Cryptocurrency, analysed.
Bitcoin, Ethereum, Solana, and the major liquid alts — read through the same eight-module framework, tuned for crypto's halving cycles, ETF flows, and on-chain dynamics.
What changes for crypto.
The same eight modules, but with crypto-specific calibration. Macro context shifts. Quality and value get de-weighted. Sentiment and momentum get up-weighted. On-chain replaces some traditional inputs.
Halving matters
Bitcoin's supply schedule halves every four years. The April 2024 halving was the fourth. Each cycle's expansion has been smaller in percentage terms than the previous — exactly what you'd expect as the asset matures. Our model treats this as one input, not a thesis.
The new signal
Spot Bitcoin ETFs introduced a price-discovery channel that didn't exist in previous cycles. Weekly net flow is now one of the cleanest demand indicators we have — better than retail Google Trends or exchange inflow data.
Three buckets, not fifty
You don't need fifty indicators.

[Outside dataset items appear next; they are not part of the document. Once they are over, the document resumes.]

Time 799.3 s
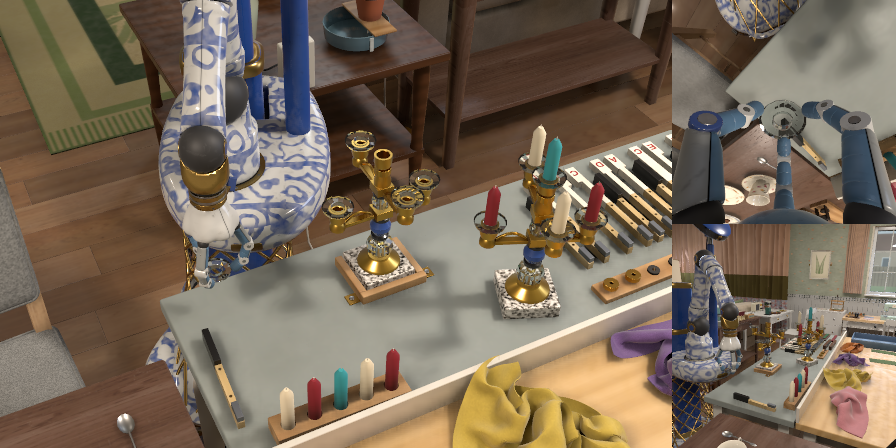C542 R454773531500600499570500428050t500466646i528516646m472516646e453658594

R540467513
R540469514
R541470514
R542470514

We watch holder behaviour (LTH supply changes), realized price (paper-gain pressure), and exchange reserves (custody trends). Most other on-chain metrics are noise.
Liquidity is destiny
Crypto correlates with global liquidity more than any other asset class. Real yields, the dollar index, and Fed balance-sheet dynamics drive 60–70% of medium-term price action — well above any individual coin's fundamentals.